Anderson’s social commentary goes beyond simple partisan messaging in a favor of one side vs. another. The French 75, though heroes, carry moral baggage. Perfidia’s questionable methods and her entanglement with Lockjaw complicate power dynamics. Bob’s shift from revolutionary to dropout questions if radical politics can sustain—and at what cost. Surprisingly, there aren’t many long scenes of monologues, it’s full steam ahead, driven with momentum and intensity.
One Battle After Another refuses to be confined to a single genre and that’s what I love the most about this director. Embracing chaos with a sense of controlled purpose and intent, the year’s best film reflects an unraveling America through a father’s love for his daughter and a revolutionary’s search for meaning.
Bob Ferguson’s journey from explosives expert to stoner to desperate father is Anderson’s complete statement on modern America—a country lost but with potential for redemption. There’s still a little bit of fight in all of us, even those who feel lost, drowning in a need to escape.

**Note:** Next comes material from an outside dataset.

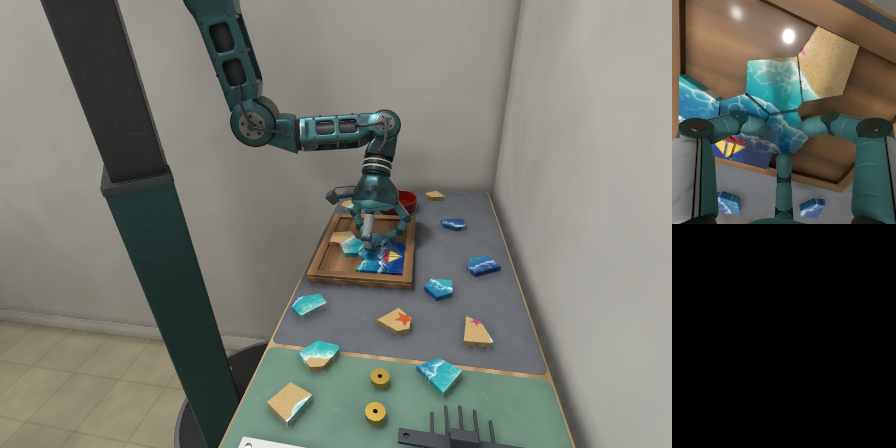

Living in this country feels like we’re fighting one battle after another. Every single day there’s a reason to be upset, worried and horrified. But humanity can be found if you’re not consumed by narcissism. PTA made a crackerjack of a movie at a time of extreme anxiety, huge changes in my life and made it in a way that only he could achieve. With a script full of hilarious lines, “noise trigger” is going to stay with me to where I’ll be making a shirt.
When given a true purpose in life, much like in Bob’s case, ensuring the safety of his only child, there is freedom in moving forward and overcoming the obstacles of a broken world. There is hope, even during hopeless times. I was moved to tears by the final moments of this incredible film, the song choice at the end and the simple fact that I watched this movie at a time when I needed it most.